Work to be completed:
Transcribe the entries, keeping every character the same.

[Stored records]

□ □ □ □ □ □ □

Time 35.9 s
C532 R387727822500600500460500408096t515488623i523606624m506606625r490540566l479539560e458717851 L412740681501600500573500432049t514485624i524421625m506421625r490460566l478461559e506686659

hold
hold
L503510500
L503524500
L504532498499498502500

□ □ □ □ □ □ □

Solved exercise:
Time 35.9 s
C532 R387727822500600500460500408096t515488623i523606624m506606625r490540566l479539560e458717851 L412740681501600500573500432049t514485624i524421625m506421625r490460566l478461559e506686659

hold
hold
L503510500
L503524500
L504532498499498502500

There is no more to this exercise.